What do you make of Sheldon Adelson’s crusade against Internet gambling?
He certainly has his right to spend his money and go after things he doesn’t like or does, for that matter. We find it disingenuous. He’s offering land-based casinos. We think it has more to do that he’s a bit out of touch with the Internet. This is going to happen. For us, we see this as we don’t want to be the next Borders Bookstore or Blockbuster Video. These were brick-and-mortar operations on many street corners throughout the country. In a decade’s time they’re obsolete. We offer land-based gaming and it’s important and we need to continue to improve and reinvent our offerings in the land-based world and we also have to accept the digital world and what that means to our business going forward. We see this clearly as something consumers are going to want and have already chosen in other industries – to move their business to a digital world. We just want to be prepared for that.
Are you counter-lobbying?
Yes, we have spent time and money educating lawmakers on the reality. Sheldon talks about underage kids and you can just quickly look at the year in New Jersey and not one of his fear-mongering claims has been proven correct. There’s been no underage gambling, there’s been no one stealing Dad’s credit card, there’s been no one from outside the state playing. None of these claims are happening. It’s more misinformation than accuracy and we’re glad that New Jersey and Nevada – like they were in land-based – have led the regulation of this activity and they can prove for all that it’s a safe activity that can be regulated and the concerns are less than they are in the land-based world.

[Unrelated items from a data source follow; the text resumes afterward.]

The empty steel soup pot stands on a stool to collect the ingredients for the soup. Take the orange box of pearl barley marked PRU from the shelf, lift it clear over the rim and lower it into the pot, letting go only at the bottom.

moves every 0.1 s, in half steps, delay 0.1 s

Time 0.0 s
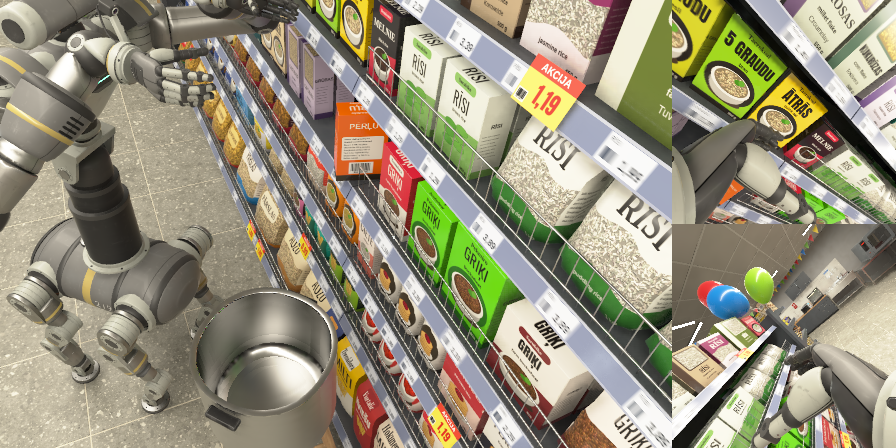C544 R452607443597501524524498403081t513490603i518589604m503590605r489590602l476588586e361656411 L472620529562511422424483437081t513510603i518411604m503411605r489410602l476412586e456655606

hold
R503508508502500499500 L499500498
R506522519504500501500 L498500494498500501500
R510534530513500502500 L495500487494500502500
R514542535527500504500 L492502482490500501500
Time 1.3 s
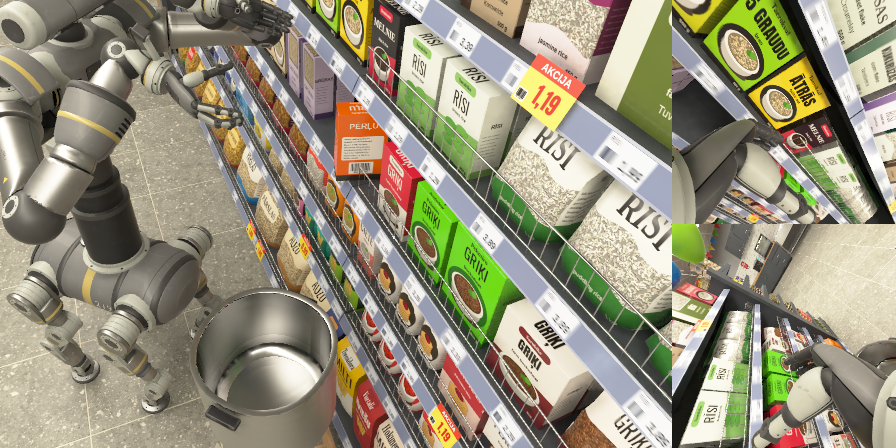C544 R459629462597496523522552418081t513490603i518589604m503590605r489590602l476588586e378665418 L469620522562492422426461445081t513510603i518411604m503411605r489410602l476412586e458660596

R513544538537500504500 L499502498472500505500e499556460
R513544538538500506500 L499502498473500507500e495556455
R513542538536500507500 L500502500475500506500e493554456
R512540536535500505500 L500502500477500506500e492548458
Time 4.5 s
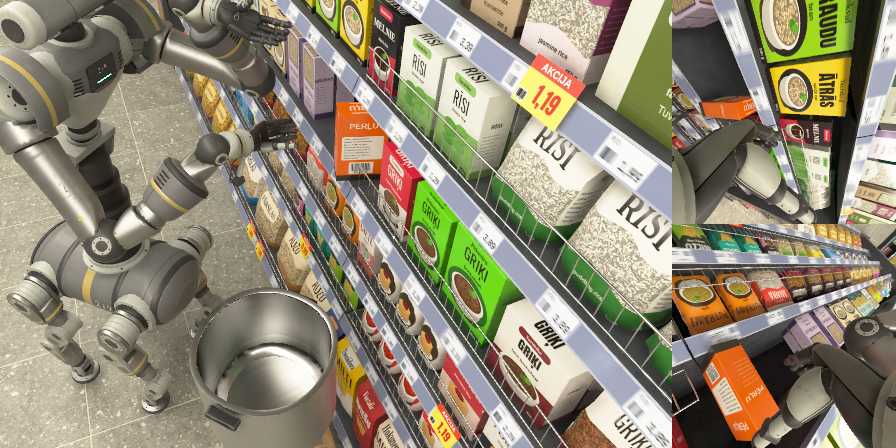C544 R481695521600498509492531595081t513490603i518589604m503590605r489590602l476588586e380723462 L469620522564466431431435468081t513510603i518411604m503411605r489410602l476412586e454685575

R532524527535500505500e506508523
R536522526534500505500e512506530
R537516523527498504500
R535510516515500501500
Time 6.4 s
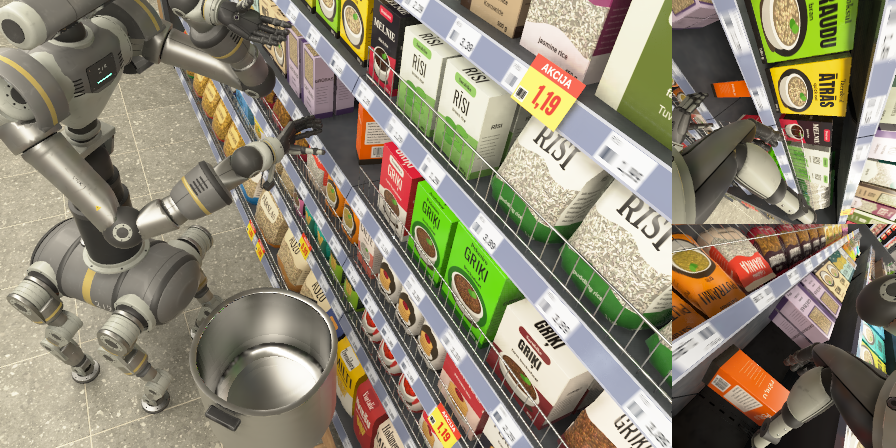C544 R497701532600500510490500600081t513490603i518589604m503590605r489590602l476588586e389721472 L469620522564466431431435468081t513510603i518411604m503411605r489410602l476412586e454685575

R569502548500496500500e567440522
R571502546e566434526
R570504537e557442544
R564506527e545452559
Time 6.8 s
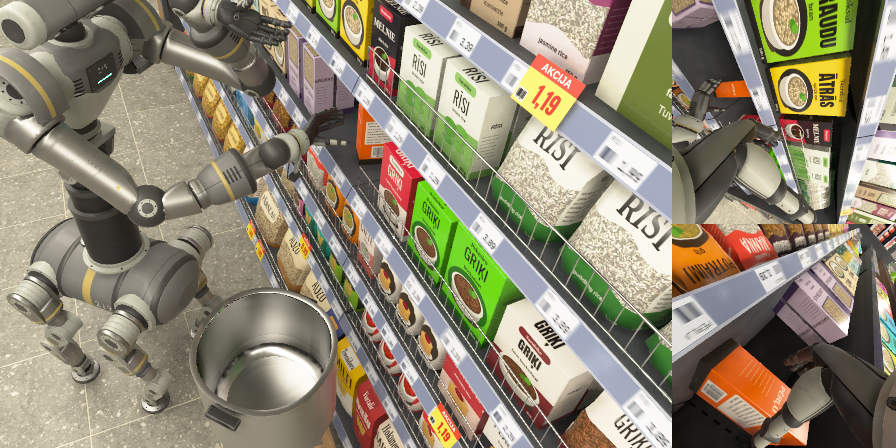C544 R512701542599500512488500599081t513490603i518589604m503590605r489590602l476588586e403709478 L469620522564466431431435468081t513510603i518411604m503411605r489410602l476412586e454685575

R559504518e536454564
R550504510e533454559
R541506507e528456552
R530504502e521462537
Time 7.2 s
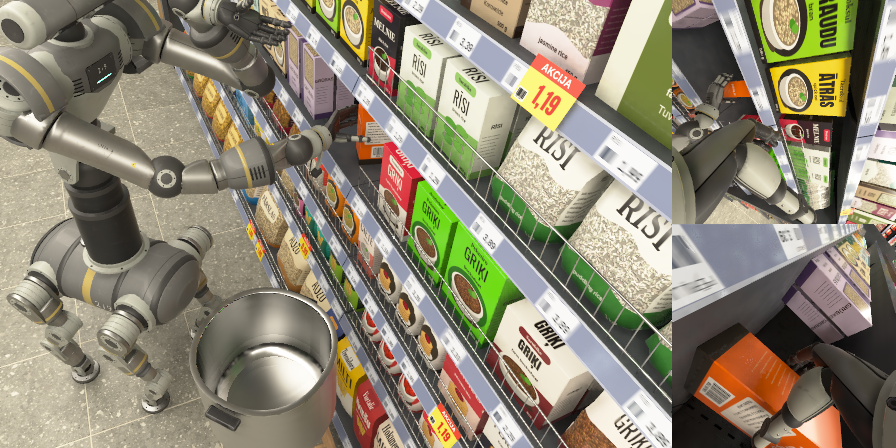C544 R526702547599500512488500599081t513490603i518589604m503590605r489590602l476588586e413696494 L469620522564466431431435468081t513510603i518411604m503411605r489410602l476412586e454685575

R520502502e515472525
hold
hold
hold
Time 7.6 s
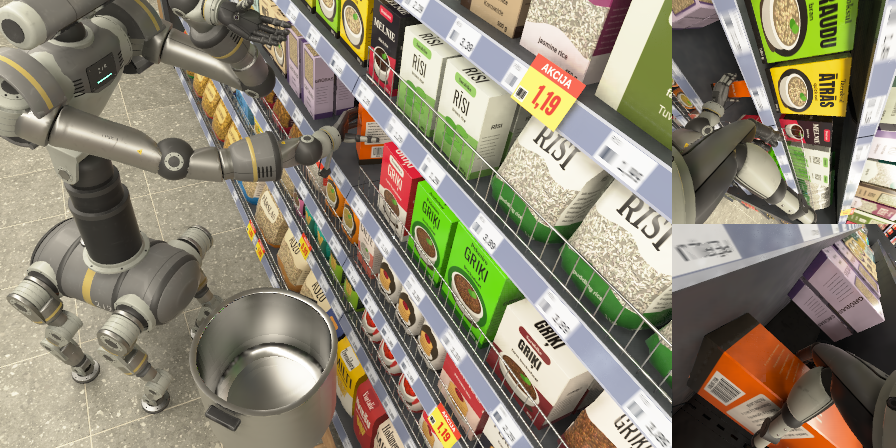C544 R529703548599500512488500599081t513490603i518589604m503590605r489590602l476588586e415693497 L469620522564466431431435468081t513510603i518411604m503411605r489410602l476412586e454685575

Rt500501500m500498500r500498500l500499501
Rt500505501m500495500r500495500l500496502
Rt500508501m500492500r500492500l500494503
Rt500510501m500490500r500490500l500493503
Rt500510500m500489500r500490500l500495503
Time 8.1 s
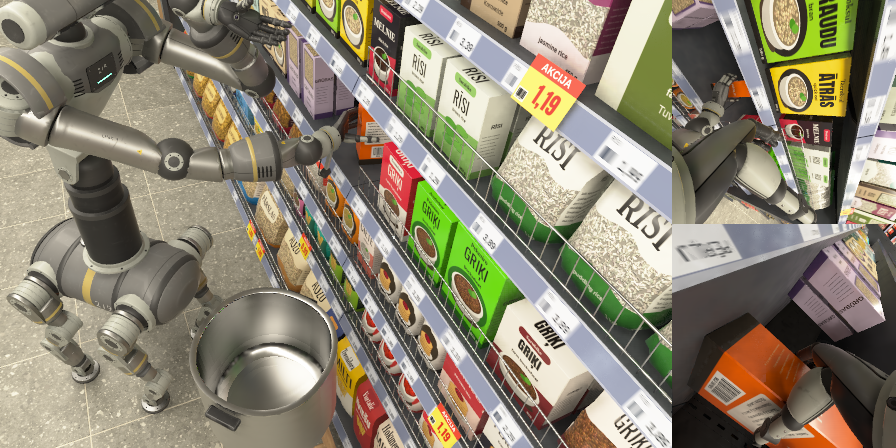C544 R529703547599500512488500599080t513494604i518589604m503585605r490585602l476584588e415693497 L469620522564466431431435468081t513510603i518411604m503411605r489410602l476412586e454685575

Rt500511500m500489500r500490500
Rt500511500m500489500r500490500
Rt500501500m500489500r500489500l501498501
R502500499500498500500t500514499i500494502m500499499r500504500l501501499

You can go right online to our site now and you can set limits. You can set deposit limits, betting limits, time limits – all sorts of things. [If] I want to play $20 a week betting and I lose $20, I want to be shut out … you can set that up. In the land-based environment, I can go into Sheldon’s casino and bet with him, and lose $20, and go to Atlantic City and walk in various other casinos. There’s no way to shut off in that regard as well as you can in online. This is the future and we’re not going to take the head-in-the-sand approach. We’re going to embrace it and try to offer consumers the best we can.
Are there major developments in I-gaming that we should be anticipating?
Clearly, there is a lot of attention all over the world on this activity and how to best regulate it. The Internet was created before government bodies had the chance to step in and set rules of the road, so to speak. Now it’s clear that we’re in the next decade of people studying this, analyzing it, trying to figure out what’s the best policy for their citizens and enacting legislation that reflects that. So you won’t mind mass expansion of this activity in the next decade in terms of the operators and offerings being put into it, but you will see a much clearer – instead of all these gray markets you’re going to have a lot of black-and-white markets. And that will sort of usher in the next era of operations and different games and entertainment offerings as the market matures and the economies of scale of markets being opened works. Delaware and Nevada have signed a pact to share their liquidity on poker. So this will be the first test inside the United States, and in fact the world, when it comes to regulated shared liquidity where two states with different laws are drawing up standards for this activity to regulate, license and tax it. That should come along in 2015 and provide a nice blueprint for how this can be done.
It’s hard. No one wants to overstep their boundaries, and the lawmakers and regulators are right here to baby-step their way into this, not to let this get too far out of line before they have a chance to look at this activity and monitor it. New Jersey’s doing that and Nevada’s doing that.